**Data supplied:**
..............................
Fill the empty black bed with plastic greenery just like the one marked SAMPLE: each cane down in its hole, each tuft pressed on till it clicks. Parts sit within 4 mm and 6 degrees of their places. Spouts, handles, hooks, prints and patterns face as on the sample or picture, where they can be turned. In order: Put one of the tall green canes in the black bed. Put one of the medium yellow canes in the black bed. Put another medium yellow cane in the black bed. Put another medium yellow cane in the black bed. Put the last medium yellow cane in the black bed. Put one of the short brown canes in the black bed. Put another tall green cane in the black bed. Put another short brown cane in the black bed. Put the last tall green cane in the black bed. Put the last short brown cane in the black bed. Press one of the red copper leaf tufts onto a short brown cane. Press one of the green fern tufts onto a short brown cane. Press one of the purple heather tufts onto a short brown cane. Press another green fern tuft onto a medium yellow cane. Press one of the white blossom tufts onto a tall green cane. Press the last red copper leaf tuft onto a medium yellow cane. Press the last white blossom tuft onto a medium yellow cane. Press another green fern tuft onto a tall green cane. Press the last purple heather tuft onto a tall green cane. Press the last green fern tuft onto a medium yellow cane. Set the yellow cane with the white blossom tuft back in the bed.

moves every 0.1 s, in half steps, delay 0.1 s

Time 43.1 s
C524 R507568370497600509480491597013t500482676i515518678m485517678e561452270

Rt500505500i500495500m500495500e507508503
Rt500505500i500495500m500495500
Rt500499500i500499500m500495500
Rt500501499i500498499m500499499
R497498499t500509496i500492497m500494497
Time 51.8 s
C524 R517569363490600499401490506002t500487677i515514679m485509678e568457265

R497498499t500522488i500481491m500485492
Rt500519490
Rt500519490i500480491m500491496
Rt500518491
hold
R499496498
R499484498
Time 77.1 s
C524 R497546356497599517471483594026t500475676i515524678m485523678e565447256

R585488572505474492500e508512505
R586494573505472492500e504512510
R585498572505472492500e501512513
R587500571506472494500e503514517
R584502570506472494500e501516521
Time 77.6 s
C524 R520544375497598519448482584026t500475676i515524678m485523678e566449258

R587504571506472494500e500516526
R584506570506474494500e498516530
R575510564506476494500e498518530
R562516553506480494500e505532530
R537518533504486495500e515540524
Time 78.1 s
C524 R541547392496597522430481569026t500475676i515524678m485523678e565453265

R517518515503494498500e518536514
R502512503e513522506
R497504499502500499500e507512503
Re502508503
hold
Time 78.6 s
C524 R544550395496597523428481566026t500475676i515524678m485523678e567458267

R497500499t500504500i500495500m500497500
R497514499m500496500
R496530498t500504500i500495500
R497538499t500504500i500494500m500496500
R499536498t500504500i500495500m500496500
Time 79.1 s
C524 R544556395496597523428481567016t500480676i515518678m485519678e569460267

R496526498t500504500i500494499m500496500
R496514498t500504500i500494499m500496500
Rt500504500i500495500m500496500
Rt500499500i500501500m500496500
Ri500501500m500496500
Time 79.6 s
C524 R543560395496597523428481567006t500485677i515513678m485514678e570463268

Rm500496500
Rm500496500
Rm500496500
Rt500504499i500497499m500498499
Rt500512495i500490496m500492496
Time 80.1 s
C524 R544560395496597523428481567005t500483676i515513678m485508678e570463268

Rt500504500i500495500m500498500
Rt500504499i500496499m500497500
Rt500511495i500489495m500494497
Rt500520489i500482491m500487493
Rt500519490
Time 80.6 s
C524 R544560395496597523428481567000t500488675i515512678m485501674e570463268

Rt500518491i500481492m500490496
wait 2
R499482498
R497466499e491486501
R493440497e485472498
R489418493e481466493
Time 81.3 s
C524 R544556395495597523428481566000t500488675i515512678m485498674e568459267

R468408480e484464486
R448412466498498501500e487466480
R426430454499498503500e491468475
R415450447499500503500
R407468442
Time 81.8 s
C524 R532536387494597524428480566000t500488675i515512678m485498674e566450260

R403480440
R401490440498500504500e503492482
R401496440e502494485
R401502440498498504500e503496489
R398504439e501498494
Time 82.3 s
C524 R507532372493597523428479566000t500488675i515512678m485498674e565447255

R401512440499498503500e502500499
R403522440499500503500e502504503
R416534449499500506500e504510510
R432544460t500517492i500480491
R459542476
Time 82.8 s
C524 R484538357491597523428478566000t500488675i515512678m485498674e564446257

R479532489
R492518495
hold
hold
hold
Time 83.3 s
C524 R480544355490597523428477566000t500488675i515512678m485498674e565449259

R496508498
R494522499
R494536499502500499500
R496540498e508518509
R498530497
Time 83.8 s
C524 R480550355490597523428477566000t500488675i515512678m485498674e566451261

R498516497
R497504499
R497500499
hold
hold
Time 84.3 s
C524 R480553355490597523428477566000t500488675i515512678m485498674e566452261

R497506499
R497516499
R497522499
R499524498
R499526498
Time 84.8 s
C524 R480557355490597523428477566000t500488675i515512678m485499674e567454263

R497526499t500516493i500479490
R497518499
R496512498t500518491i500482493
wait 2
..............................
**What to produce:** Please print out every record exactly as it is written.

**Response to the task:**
Fill the empty black bed with plastic greenery just like the one marked SAMPLE: each cane down in its hole, each tuft pressed on till it clicks. Parts sit within 4 mm and 6 degrees of their places. Spouts, handles, hooks, prints and patterns face as on the sample or picture, where they can be turned. In order: Put one of the tall green canes in the black bed. Put one of the medium yellow canes in the black bed. Put another medium yellow cane in the black bed. Put another medium yellow cane in the black bed. Put the last medium yellow cane in the black bed. Put one of the short brown canes in the black bed. Put another tall green cane in the black bed. Put another short brown cane in the black bed. Put the last tall green cane in the black bed. Put the last short brown cane in the black bed. Press one of the red copper leaf tufts onto a short brown cane. Press one of the green fern tufts onto a short brown cane. Press one of the purple heather tufts onto a short brown cane. Press another green fern tuft onto a medium yellow cane. Press one of the white blossom tufts onto a tall green cane. Press the last red copper leaf tuft onto a medium yellow cane. Press the last white blossom tuft onto a medium yellow cane. Press another green fern tuft onto a tall green cane. Press the last purple heather tuft onto a tall green cane. Press the last green fern tuft onto a medium yellow cane. Set the yellow cane with the white blossom tuft back in the bed.

moves every 0.1 s, in half steps, delay 0.1 s

Time 43.1 s
C524 R507568370497600509480491597013t500482676i515518678m485517678e561452270

Rt500505500i500495500m500495500e507508503
Rt500505500i500495500m500495500
Rt500499500i500499500m500495500
Rt500501499i500498499m500499499
R497498499t500509496i500492497m500494497
Time 51.8 s
C524 R517569363490600499401490506002t500487677i515514679m485509678e568457265

R497498499t500522488i500481491m500485492
Rt500519490
Rt500519490i500480491m500491496
Rt500518491
hold
R499496498
R499484498
Time 77.1 s
C524 R497546356497599517471483594026t500475676i515524678m485523678e565447256

R585488572505474492500e508512505
R586494573505472492500e504512510
R585498572505472492500e501512513
R587500571506472494500e503514517
R584502570506472494500e501516521
Time 77.6 s
C524 R520544375497598519448482584026t500475676i515524678m485523678e566449258

R587504571506472494500e500516526
R584506570506474494500e498516530
R575510564506476494500e498518530
R562516553506480494500e505532530
R537518533504486495500e515540524
Time 78.1 s
C524 R541547392496597522430481569026t500475676i515524678m485523678e565453265

R517518515503494498500e518536514
R502512503e513522506
R497504499502500499500e507512503
Re502508503
hold
Time 78.6 s
C524 R544550395496597523428481566026t500475676i515524678m485523678e567458267

R497500499t500504500i500495500m500497500
R497514499m500496500
R496530498t500504500i500495500
R497538499t500504500i500494500m500496500
R499536498t500504500i500495500m500496500
Time 79.1 s
C524 R544556395496597523428481567016t500480676i515518678m485519678e569460267

R496526498t500504500i500494499m500496500
R496514498t500504500i500494499m500496500
Rt500504500i500495500m500496500
Rt500499500i500501500m500496500
Ri500501500m500496500
Time 79.6 s
C524 R543560395496597523428481567006t500485677i515513678m485514678e570463268

Rm500496500
Rm500496500
Rm500496500
Rt500504499i500497499m500498499
Rt500512495i500490496m500492496
Time 80.1 s
C524 R544560395496597523428481567005t500483676i515513678m485508678e570463268

Rt500504500i500495500m500498500
Rt500504499i500496499m500497500
Rt500511495i500489495m500494497
Rt500520489i500482491m500487493
Rt500519490
Time 80.6 s
C524 R544560395496597523428481567000t500488675i515512678m485501674e570463268

Rt500518491i500481492m500490496
wait 2
R499482498
R497466499e491486501
R493440497e485472498
R489418493e481466493
Time 81.3 s
C524 R544556395495597523428481566000t500488675i515512678m485498674e568459267

R468408480e484464486
R448412466498498501500e487466480
R426430454499498503500e491468475
R415450447499500503500
R407468442
Time 81.8 s
C524 R532536387494597524428480566000t500488675i515512678m485498674e566450260

R403480440
R401490440498500504500e503492482
R401496440e502494485
R401502440498498504500e503496489
R398504439e501498494
Time 82.3 s
C524 R507532372493597523428479566000t500488675i515512678m485498674e565447255

R401512440499498503500e502500499
R403522440499500503500e502504503
R416534449499500506500e504510510
R432544460t500517492i500480491
R459542476
Time 82.8 s
C524 R484538357491597523428478566000t500488675i515512678m485498674e564446257

R479532489
R492518495
hold
hold
hold
Time 83.3 s
C524 R480544355490597523428477566000t500488675i515512678m485498674e565449259

R496508498
R494522499
R494536499502500499500
R496540498e508518509
R498530497
Time 83.8 s
C524 R480550355490597523428477566000t500488675i515512678m485498674e566451261

R498516497
R497504499
R497500499
hold
hold
Time 84.3 s
C524 R480553355490597523428477566000t500488675i515512678m485498674e566452261

R497506499
R497516499
R497522499
R499524498
R499526498
Time 84.8 s
C524 R480557355490597523428477566000t500488675i515512678m485499674e567454263

R497526499t500516493i500479490
R497518499
R496512498t500518491i500482493
wait 2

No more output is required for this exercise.